The entire post is a definite must-read and must-bookmark-for-future-reference, but here's an excerpt from the section on recuperating while in the hospital:
- Get as much help as you can from family members, your partner, nurses, and other hospital staff. That is what they are there for and during the hours, and days immediately after your surgery, you will need it even if you do not want it.
- Stay hydrated and eat. You may not want to eat, but working on eating a well balanced and healthy diet, as well as staying hydrated (stay away from sugary drinks such as fruit juice and soda) will help to make you start to feel semi human again.
- If private rooms are available opt for one so someone (family member or friend) can stay with you to help you during this time.
- Use a pillow between your legs, and/or on your side to help sleep to be more comfortable. In the days, and even weeks following your cesarean it will not be easy to get comfortable. This is completely normal. It took me almost a full 2 months to even get comfortable in my own bed at home after my second c-section.
- Take pain medication that is being offered if you are in pain. With my first child, I was breastfeeding and was overly concerned about any of the medications being transfused though my milk so I opted for over the counter pain medication such as motrin instead. But it certainly made my recovery longer, and made taking care of my son harder. (As ICAN recommends, ask your provider about a stool softener, as narcotic pain medication can cause constipation.) [See Dou-la-la's note below.]
- Get up and walk around. It may hurt like hell, but it will help to get you back on your feet sooner rather than later. The longer you wait, the more painful it will get up, and the harder it will be.
- The use of a pillow to protect your stomach while coughing, standing up, nursing or moving around in bed is a smart idea.
- Do not hesitate to ask for a lactation consultant in the hospital. Breastfeeding after a cesarean section is more difficult not just for mom because of her incision, but also for baby. Check out the ICAN white paper on Breastfeeding After a Cesarean.
Perhaps you've been lucky enough to have missed this scenario, but I, at the intersection of those with lactating breasts and those with mental illness, have seen it far too often: a woman goes to her psychiatrist, generalist, family doctor, nurse practitioner, or psych nurse, for help with, oh, depression (postpartum or otherwise), or anxiety, or mood disorder, or sleep problem. Being a careful parent and a conscientious patient, she discloses that she is breastfeeding her child, so that she and her health care practitioner can find the healthiest, most appropriate medications for her (should they mutually decide medications are necessary).(Read on, it's well worth it.)

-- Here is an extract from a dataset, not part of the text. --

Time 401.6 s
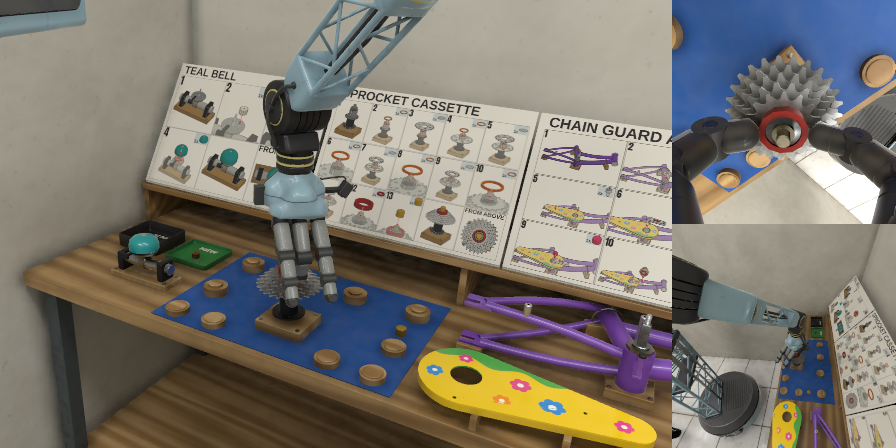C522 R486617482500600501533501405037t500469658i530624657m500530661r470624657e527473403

This is when, in a sane society, her physician or nurse would nod, draw on hir vast knowledge of and experience with medications appropriate for breastfeeding, and say "No problem, that only rules out a very few classes of drugs, there are lots of things we can try still." Or, barring that, would reach for the copy of Hale's zie keeps handy in hir office, or would call one of the many breastfeeding-knowledgeable pharmacists zie keeps on file as references. The woman and the health care provider she employs would then work together to pick a medication most appropriate for her particular situation.

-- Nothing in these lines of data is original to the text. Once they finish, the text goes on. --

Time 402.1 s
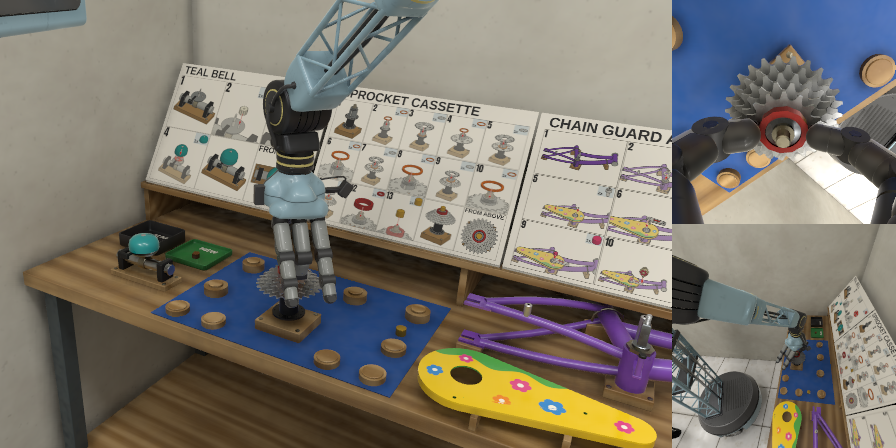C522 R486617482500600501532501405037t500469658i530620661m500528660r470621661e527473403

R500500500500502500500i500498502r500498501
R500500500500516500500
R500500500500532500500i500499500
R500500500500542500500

That is not what usually happens. Too often (ever would be too often), the physician, upon hearing said disclosure, automatically replies "I don't want to give you anything until you wean/terminate breastfeeding/stop doing that."
There is so much wrong with this situation, I hardly know where to start.

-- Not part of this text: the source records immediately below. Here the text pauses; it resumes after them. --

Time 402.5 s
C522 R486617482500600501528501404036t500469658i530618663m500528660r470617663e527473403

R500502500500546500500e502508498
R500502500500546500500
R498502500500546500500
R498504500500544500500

Many, MANY more medications are perfectly safe for breastfeeding moms than some physicians and other care providers are aware, and in the cases of some medications that are unsafe for breastfeeding moms, it is usually just a matter of substituting another medication that has equivalent benefits for mom, and no side effects for baby. Some doctors know the difference, but alas, some don't. This is where being your own advocate is vital!
THE bible for medication and lactation is the Thomas Hale guide. Owning the book is a great idea if you're a nut like me (plus it's fun to throw "lactational pharmacology" into casual conversation), but if not, do check out his website and bookmark it for future reference.
Tangent aside - thanks again, Birth Activist!